Data Warehouse Knowledge Base

The Data Model

A visual representation of the data platform model depicting the core model and metadata, described in detail below.

This diagram provides an overview of the structure and relationships within the Data Platform’s hierarchical data model. 

Each black dot connector represents a one-to-many relationship, where each item at a higher level can be associated with multiple items at the next level. For example, one Data Source Organization can be attached to many Data Source Documents. 

The diagram includes both core model and metadata entities, which are described below.

Core model: Data Sources and Data Collections

Data Sources

Data is attributed to both the Data Source Organization and Data Source Document entities: 

  • A Data Source Organization is an organization providing data. For example, FEWS NET or the Ministry of Agriculture - Kenya. 
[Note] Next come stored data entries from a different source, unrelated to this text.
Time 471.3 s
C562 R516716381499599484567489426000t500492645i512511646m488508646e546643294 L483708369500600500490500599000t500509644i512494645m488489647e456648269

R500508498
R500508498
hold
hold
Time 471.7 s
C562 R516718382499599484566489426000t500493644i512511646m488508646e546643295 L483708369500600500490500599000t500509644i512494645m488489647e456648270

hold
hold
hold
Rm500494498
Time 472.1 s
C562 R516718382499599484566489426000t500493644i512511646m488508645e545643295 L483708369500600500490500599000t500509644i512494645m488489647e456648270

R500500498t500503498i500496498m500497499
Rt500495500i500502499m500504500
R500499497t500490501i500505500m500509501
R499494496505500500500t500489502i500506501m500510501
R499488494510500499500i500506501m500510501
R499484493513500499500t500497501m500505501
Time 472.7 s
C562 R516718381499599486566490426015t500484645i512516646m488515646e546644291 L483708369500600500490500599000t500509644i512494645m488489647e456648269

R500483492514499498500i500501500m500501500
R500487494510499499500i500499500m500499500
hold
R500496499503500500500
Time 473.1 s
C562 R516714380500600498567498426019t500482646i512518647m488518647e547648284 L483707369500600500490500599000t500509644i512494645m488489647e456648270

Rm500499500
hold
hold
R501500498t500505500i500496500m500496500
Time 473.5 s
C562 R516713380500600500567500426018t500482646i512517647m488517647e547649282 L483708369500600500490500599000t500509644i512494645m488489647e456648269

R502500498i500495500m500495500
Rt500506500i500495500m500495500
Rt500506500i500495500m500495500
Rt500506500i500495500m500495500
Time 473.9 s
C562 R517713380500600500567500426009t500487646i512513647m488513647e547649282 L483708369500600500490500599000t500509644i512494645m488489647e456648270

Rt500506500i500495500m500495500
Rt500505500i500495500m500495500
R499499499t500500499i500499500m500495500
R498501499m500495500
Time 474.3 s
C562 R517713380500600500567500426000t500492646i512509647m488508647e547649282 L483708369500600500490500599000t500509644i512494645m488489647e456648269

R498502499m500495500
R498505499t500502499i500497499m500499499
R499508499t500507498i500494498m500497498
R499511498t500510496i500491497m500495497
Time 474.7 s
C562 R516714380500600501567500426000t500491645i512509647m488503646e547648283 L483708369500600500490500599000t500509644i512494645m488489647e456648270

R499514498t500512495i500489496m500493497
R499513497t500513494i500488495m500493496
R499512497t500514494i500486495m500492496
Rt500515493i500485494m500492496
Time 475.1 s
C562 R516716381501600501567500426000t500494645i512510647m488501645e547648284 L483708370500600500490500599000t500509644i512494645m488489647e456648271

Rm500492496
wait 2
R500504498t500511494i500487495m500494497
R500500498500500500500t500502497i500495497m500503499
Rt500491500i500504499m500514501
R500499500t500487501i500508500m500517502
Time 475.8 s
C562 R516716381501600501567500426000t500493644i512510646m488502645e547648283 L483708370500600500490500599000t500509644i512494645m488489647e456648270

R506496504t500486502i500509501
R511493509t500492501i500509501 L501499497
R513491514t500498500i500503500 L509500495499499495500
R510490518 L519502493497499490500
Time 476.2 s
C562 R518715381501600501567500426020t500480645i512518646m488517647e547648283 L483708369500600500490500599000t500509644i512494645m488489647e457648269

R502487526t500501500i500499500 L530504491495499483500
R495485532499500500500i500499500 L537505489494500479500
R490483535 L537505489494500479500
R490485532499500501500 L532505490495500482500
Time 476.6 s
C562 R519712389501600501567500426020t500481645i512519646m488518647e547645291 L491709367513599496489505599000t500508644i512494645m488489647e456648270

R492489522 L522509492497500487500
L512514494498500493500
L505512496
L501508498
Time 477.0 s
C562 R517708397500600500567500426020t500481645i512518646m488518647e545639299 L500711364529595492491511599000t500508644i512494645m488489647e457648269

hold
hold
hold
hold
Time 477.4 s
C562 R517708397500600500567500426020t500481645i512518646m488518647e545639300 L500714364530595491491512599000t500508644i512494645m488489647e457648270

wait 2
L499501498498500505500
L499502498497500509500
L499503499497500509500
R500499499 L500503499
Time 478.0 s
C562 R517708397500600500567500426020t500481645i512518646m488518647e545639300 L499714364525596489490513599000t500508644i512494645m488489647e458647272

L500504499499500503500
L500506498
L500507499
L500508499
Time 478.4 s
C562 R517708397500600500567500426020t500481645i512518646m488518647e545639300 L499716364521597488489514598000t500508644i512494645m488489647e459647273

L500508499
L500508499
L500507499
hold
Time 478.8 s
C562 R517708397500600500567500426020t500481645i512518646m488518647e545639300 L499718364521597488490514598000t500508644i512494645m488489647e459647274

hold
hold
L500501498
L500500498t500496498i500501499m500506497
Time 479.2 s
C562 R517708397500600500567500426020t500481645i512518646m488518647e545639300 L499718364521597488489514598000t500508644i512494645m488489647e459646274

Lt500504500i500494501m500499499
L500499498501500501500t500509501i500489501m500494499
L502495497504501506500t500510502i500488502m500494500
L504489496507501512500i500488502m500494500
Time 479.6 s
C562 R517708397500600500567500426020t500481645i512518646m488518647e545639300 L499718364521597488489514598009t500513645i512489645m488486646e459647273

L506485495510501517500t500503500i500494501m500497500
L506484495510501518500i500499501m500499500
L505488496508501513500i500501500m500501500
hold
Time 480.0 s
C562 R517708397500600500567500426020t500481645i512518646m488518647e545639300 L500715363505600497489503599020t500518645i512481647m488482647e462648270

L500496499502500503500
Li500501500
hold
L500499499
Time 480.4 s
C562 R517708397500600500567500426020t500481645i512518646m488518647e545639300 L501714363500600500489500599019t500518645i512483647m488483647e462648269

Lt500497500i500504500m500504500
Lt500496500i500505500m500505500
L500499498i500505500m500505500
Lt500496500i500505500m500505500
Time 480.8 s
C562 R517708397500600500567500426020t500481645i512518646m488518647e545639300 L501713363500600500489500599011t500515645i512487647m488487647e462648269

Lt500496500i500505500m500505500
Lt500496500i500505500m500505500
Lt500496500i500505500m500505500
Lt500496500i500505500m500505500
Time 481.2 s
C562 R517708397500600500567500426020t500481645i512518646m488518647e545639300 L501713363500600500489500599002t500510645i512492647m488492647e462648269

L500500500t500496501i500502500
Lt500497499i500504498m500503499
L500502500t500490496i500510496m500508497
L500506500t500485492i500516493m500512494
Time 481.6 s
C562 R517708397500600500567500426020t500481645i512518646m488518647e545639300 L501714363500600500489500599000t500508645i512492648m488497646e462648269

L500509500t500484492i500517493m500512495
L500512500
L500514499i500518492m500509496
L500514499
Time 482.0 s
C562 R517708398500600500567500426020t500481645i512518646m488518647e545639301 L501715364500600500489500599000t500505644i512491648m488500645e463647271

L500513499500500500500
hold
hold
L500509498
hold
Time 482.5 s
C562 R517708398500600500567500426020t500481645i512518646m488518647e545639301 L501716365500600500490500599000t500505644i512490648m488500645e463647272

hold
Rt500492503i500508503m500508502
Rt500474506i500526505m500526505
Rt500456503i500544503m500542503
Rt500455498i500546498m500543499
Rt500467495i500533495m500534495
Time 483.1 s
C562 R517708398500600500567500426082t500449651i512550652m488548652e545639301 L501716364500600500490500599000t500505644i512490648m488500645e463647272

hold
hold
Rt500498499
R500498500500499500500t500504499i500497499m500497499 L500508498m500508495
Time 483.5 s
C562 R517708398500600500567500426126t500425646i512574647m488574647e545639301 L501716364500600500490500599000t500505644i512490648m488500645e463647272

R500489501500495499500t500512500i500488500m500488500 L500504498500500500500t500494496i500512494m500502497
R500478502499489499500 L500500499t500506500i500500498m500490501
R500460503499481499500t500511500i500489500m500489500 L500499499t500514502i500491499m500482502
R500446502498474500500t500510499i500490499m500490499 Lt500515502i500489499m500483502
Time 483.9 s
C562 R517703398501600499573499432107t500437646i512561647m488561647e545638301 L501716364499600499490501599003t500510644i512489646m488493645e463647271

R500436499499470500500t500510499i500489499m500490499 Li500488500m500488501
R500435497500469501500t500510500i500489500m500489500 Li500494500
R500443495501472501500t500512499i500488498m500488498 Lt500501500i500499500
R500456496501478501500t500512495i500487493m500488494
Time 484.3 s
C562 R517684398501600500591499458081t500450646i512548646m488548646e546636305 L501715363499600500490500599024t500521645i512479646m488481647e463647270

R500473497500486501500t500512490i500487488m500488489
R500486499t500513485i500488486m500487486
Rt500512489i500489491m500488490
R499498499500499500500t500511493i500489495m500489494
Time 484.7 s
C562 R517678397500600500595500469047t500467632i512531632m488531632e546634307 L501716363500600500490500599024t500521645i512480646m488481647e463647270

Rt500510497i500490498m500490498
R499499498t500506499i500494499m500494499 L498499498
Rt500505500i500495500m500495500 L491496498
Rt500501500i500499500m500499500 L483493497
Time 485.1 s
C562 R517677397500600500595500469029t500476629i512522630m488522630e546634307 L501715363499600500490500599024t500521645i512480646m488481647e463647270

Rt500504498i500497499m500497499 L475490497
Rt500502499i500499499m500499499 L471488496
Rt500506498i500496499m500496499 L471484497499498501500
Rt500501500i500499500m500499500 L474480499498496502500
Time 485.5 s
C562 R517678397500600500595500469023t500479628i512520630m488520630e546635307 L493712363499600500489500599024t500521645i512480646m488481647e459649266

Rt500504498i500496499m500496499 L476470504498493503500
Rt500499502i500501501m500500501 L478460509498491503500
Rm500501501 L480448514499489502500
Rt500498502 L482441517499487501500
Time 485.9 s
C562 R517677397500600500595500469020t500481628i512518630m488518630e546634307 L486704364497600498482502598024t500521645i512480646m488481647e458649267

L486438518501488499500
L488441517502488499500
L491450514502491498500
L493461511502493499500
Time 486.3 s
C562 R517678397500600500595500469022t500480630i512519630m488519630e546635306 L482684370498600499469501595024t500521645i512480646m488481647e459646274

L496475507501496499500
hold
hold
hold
  • A Data Source Document specifies the source of data provided by a Data Source Organization matching a Document Type. For example, an Excel spreadsheet from the Ministry of Finance or a survey by FEWS NET staff. This allows you to distinguish between different kinds of data provided from the same Data Source Organization.

Data Collections

Each instance of data collected via a Data Source Document is a Data Collection.

A Data Collection may contain:

  • Data Collection Assets, such as a file or an external URL, and/or;

  • Data Points that are the values of one or more variables for a Data Series for a specific Data Collection Period. For example, a DataPoint could be the Price of a 90kg bag of Maize at Garissa Market for April 2013.

    • The Data Collection Period specifies the period for which Data Points are collected as specified by a Data Source Document. For example, a Data Source Document with data collected on a monthly schedule could have Data Collection Periods for January 2024, February 2024, March 2024, etc.

Permissions and visibility

Uploaded Data Collections are automatically assigned a Draft status. Data Collections must be updated to Submitted before any of its Data Points can be included in the Data Sets they belong to.

Once submitted, Data Collections must subsequently be Published to be visible to most users.

All the Data Points in the Data Collection must be published together. If any Data Points in the Data Collection are not complete or correct then the Data Collection should be given the status Under Review. Data Collections placed under review will be excluded from Data Sets. Once the corrections are made, it can be resubmitted and published. See Generic Data Management Processes for more information on the country-level data review process.

Users need to have specific permissions granted to view Data Collections that have a status of Draft, Submitted, or Under Review. See Users and Permissions for more details.

Data Series

Time series of Data Points with the same metadata make up Data Series. For example, a Data Series could be the Wholesale Price of a locally-produced 90kg bag of Maize in KES at Garissa Market.

Metadata

Data Source Metadata

The following Data Source metadata are used to specify the domain, usage policy, and collection schedule for a Data Source Document:

  • Topic: A broad topic, such as Markets & Trade, Nutrition, etc. used to categorize Document Types. For example, the domains MarketProduct, ExchangeRate, TradeFlowQuantity all belong to an overarching Topic called Markets & Trade.

  • Document Type: A type of data provided by Data Source Documents. For example, Market Product, Preliminary Crop Production Estimate, SMART, 30x30, etc.

    • In the Crop Production domain, the Document Type is used to distinguish between crop:preliminary and crop:final Data Source Documents with the same name.

  • Data Usage Policy: A policy specifying how the data provided by a Data Source Document may be used. The application uses the Data Usage Policy to control user access to data. Regardless of whether the Data Source Document has a License specifying the full terms and conditions controlling the data, a Data Usage Policy must be set.

  • Data Source Document Schedule: The Collection Schedule that a Data Source Document follows for a specific period, such as Weekly, Monthly, or Ad Hoc. Usually the period is open-ended, but the Collection Schedule can be changed in response to a crisis.

Data Series Metadata

The following metadata are used to specify the geographic area and indicator for a Data Series.

  • Geographic Unit: A geographic area or point such as a portion of a country or other region delineated for a specific purpose, such as an Administrative Unit (Province, District, County, etc.) or a Livelihood Zone or a Market.

  • Indicator Group: A collection of Indicators that measure a common dimension of a specified data domain, e.g. Morbidity, Mortality, Stunting.

  • Indicator: An Indicator tracked by a Data Series.